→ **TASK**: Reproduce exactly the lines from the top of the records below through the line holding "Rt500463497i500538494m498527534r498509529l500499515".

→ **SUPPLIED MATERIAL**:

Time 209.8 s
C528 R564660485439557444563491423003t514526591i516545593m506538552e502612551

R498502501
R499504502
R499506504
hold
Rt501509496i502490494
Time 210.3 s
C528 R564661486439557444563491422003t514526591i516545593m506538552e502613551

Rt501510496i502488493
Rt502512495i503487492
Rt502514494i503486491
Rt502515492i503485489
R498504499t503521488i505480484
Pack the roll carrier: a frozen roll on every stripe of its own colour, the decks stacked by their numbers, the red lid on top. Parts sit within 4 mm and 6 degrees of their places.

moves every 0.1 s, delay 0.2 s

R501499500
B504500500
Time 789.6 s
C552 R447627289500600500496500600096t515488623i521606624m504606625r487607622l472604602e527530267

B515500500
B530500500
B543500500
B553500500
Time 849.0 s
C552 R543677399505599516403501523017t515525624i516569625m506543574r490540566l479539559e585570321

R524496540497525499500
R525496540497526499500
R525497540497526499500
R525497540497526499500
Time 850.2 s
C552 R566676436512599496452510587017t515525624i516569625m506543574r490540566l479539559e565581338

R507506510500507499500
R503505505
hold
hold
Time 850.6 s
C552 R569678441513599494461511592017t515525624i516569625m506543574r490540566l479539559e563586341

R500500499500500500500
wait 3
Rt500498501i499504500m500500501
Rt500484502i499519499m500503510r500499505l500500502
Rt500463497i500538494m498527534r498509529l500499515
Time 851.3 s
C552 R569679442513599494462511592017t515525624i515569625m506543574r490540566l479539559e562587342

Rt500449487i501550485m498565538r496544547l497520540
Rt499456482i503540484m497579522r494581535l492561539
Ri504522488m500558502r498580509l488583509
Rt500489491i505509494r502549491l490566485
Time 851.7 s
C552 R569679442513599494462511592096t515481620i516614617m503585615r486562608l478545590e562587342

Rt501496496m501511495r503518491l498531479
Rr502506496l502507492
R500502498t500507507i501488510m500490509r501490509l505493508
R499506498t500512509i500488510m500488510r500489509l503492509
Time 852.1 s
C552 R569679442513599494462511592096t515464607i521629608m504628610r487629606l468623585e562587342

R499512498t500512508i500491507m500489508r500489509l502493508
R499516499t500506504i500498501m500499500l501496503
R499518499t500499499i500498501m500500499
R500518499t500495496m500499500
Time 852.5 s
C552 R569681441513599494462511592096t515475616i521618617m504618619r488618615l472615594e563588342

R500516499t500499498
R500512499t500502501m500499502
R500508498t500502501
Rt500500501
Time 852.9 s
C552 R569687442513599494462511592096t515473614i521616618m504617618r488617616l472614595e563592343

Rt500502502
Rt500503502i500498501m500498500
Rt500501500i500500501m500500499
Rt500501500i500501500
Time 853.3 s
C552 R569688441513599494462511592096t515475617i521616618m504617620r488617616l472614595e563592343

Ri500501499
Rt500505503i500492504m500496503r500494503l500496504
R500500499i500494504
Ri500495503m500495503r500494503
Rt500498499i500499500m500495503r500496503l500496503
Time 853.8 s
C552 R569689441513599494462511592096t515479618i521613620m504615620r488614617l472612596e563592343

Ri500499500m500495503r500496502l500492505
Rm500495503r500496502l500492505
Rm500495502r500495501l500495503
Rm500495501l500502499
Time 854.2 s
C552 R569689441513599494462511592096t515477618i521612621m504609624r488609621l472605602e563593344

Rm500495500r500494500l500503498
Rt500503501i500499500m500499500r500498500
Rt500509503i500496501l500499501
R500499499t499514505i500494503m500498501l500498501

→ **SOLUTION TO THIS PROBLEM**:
Time 209.8 s
C528 R564660485439557444563491423003t514526591i516545593m506538552e502612551

R498502501
R499504502
R499506504
hold
Rt501509496i502490494
Time 210.3 s
C528 R564661486439557444563491422003t514526591i516545593m506538552e502613551

Rt501510496i502488493
Rt502512495i503487492
Rt502514494i503486491
Rt502515492i503485489
R498504499t503521488i505480484
Pack the roll carrier: a frozen roll on every stripe of its own colour, the decks stacked by their numbers, the red lid on top. Parts sit within 4 mm and 6 degrees of their places.

moves every 0.1 s, delay 0.2 s

R501499500
B504500500
Time 789.6 s
C552 R447627289500600500496500600096t515488623i521606624m504606625r487607622l472604602e527530267

B515500500
B530500500
B543500500
B553500500
Time 849.0 s
C552 R543677399505599516403501523017t515525624i516569625m506543574r490540566l479539559e585570321

R524496540497525499500
R525496540497526499500
R525497540497526499500
R525497540497526499500
Time 850.2 s
C552 R566676436512599496452510587017t515525624i516569625m506543574r490540566l479539559e565581338

R507506510500507499500
R503505505
hold
hold
Time 850.6 s
C552 R569678441513599494461511592017t515525624i516569625m506543574r490540566l479539559e563586341

R500500499500500500500
wait 3
Rt500498501i499504500m500500501
Rt500484502i499519499m500503510r500499505l500500502
Rt500463497i500538494m498527534r498509529l500499515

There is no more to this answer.